11.1 Ramilaben, in her examination-in-chief stated that she had married the accused as his previous wife died and after marriage, she was residing with her two sons at Dolvan. She has further stated that the accused was residing with her at Dolvan for some days and for some days he was residing at village Bamnamal. Her son Bipin was a devotee of Asharam Bapu and was following the rituals in worshiping and had no addiction whereas her present husband was addicted to liquor. As Bipin did not like this habit, he used to scold the appellant saying him not to come in a drunken condition. She has further stated that as a preparation for combating the forthcoming monsoon, they required wood and she and her son Bipin used to cut wood of Mango trees and other frees of the forest and asked the accused to assist them. When the deceased and PW.2 were cutting woods, the accused came in a drunken condition and at that time, Bipin had told him not to come in such a condition and asked him to leave. According to PW.2, the accused had threatened him that he would see him as to how he would live in the house, and went away abusing.

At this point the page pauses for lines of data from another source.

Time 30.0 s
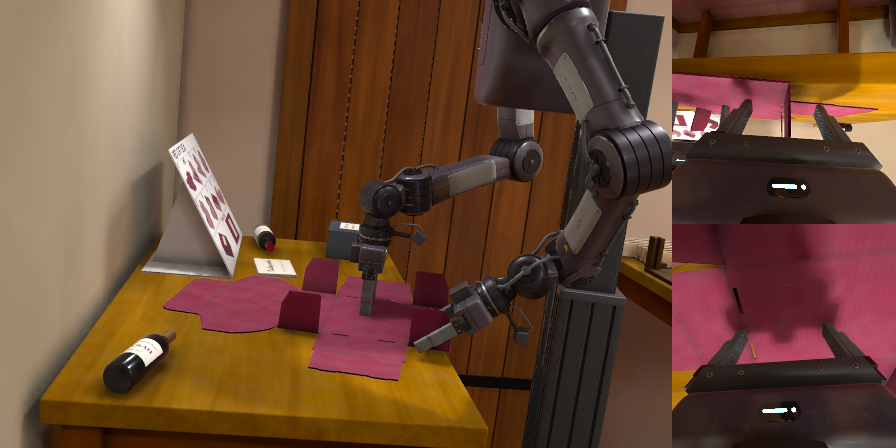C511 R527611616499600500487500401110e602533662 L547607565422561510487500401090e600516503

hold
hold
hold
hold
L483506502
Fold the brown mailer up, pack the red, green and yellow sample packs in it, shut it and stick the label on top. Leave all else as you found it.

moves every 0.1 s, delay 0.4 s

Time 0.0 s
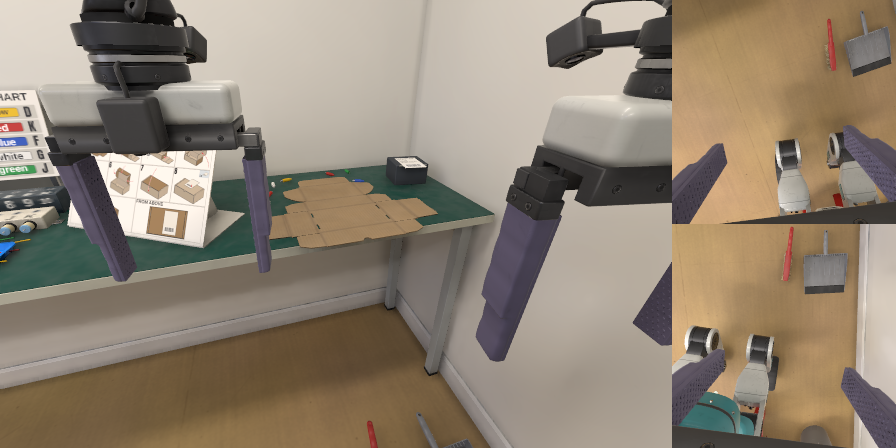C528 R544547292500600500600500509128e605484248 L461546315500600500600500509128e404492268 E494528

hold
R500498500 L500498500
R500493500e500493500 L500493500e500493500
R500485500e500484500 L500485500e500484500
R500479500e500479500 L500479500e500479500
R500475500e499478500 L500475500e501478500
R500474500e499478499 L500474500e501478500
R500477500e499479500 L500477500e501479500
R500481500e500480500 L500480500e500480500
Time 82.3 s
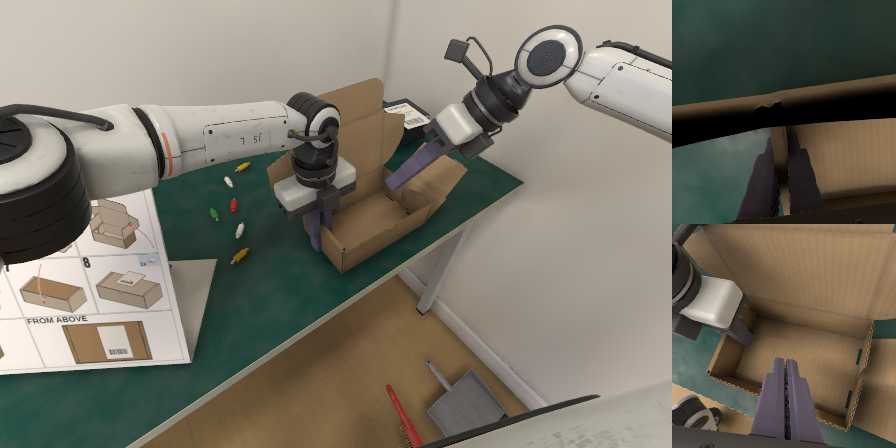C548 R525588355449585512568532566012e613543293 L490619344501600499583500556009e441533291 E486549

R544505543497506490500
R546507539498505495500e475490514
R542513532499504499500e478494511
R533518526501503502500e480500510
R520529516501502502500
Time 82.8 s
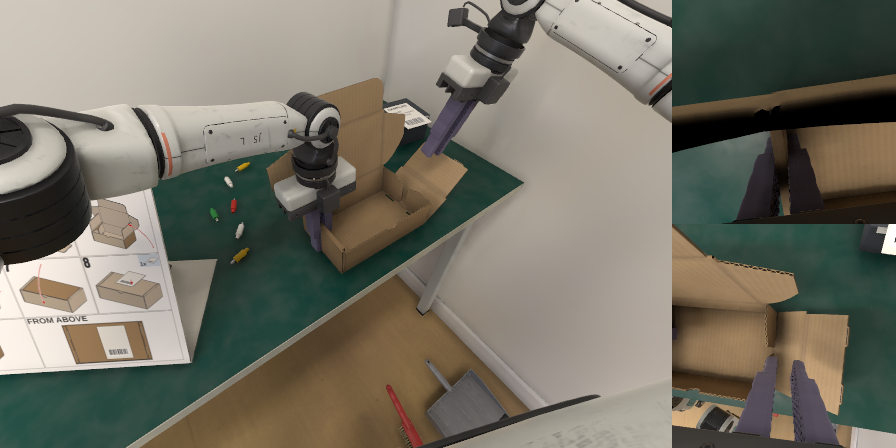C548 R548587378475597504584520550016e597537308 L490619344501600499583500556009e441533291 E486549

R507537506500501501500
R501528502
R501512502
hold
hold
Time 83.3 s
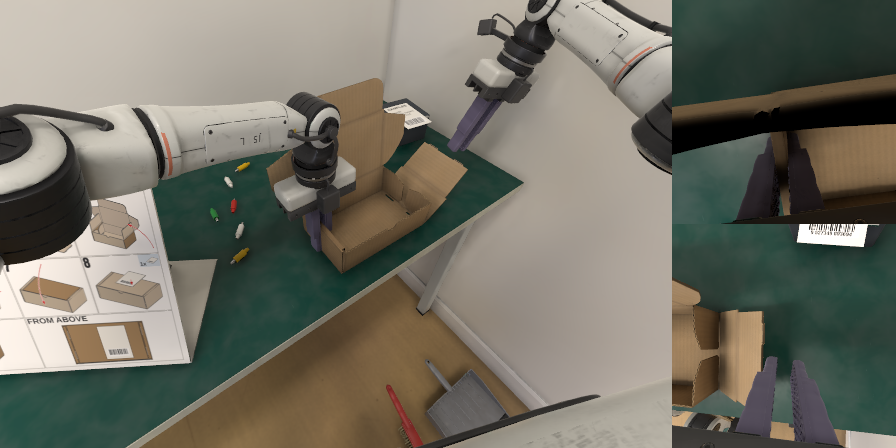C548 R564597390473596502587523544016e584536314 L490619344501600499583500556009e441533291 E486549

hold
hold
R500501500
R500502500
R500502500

11.2 In the evening of the day of the incident, the deceased and the said witness had gone to bed after taking dinner, and the incident took place on 22nd May 2006 at 4 O'clock when both of them were sleeping. According to the said witness, Bipin was sleeping on the cot and she was sleeping on the ground. The electric light was kept on in the verendah. At that time, at about 4 O'clock, the accused came and gave an axe blow on the neck of Bipin. She woke up hearing the cries of Bipin and saw the accused with an axe in his hand and the accused ran away from the house. She shouted and therefore people in the surrounding rushed and gathered there.
11.3 According to the said witness, hearing her shouts, her brother Chandrasing, Pravinbhai, Ashwinbhai etc. arrived to whom she informed about the occurrence caused by the accused. When those people saw Bipin, they informed the police that Bipin had died. The police arrived there and she gave complaint in respect of the incident to the police. She has stated that the police had recorded the complaint according to her dictation and then obtained her thumb impression.
11.4 This witness has further stated that she had seen the axe, which was in the hand of the accused, and she could identify the axe if it was shown to her, and after looking at muddamal article No. 12, she had identified the axe to be the one which was in the hand of the accused.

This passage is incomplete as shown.